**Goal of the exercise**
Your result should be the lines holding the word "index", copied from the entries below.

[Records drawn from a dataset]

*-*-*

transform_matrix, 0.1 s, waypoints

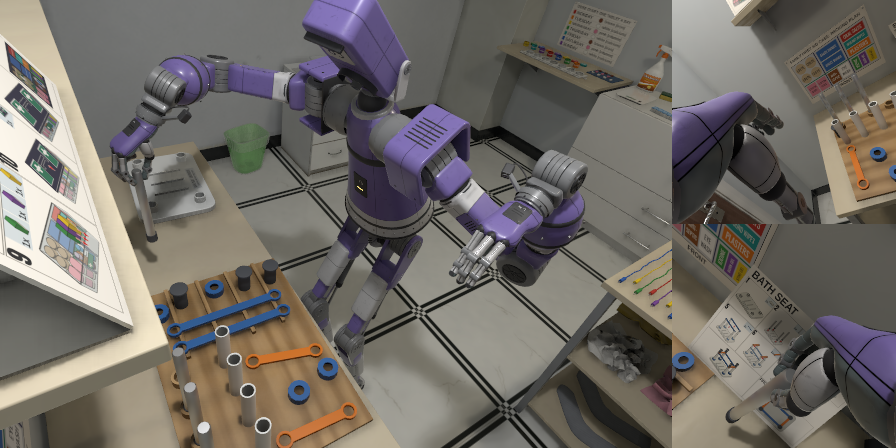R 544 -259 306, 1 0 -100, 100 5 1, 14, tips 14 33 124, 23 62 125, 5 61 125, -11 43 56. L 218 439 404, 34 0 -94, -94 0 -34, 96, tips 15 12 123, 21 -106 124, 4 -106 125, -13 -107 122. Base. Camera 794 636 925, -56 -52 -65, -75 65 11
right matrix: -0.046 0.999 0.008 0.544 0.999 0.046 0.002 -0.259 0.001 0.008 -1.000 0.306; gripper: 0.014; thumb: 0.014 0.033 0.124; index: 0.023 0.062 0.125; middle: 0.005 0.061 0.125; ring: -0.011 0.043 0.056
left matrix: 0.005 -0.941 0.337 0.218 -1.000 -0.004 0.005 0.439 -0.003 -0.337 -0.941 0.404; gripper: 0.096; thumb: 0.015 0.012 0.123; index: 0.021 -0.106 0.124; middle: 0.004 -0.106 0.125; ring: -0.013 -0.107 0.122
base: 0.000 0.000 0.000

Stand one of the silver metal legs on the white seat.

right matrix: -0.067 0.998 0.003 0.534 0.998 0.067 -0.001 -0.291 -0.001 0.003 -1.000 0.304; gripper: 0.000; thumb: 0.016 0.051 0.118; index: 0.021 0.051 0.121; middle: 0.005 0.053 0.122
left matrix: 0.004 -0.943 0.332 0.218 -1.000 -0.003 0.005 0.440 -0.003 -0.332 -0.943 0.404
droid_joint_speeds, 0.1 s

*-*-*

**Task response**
right matrix: -0.046 0.999 0.008 0.544 0.999 0.046 0.002 -0.259 0.001 0.008 -1.000 0.306; gripper: 0.014; thumb: 0.014 0.033 0.124; index: 0.023 0.062 0.125; middle: 0.005 0.061 0.125; ring: -0.011 0.043 0.056
left matrix: 0.005 -0.941 0.337 0.218 -1.000 -0.004 0.005 0.439 -0.003 -0.337 -0.941 0.404; gripper: 0.096; thumb: 0.015 0.012 0.123; index: 0.021 -0.106 0.124; middle: 0.004 -0.106 0.125; ring: -0.013 -0.107 0.122
right matrix: -0.067 0.998 0.003 0.534 0.998 0.067 -0.001 -0.291 -0.001 0.003 -1.000 0.304; gripper: 0.000; thumb: 0.016 0.051 0.118; index: 0.021 0.051 0.121; middle: 0.005 0.053 0.122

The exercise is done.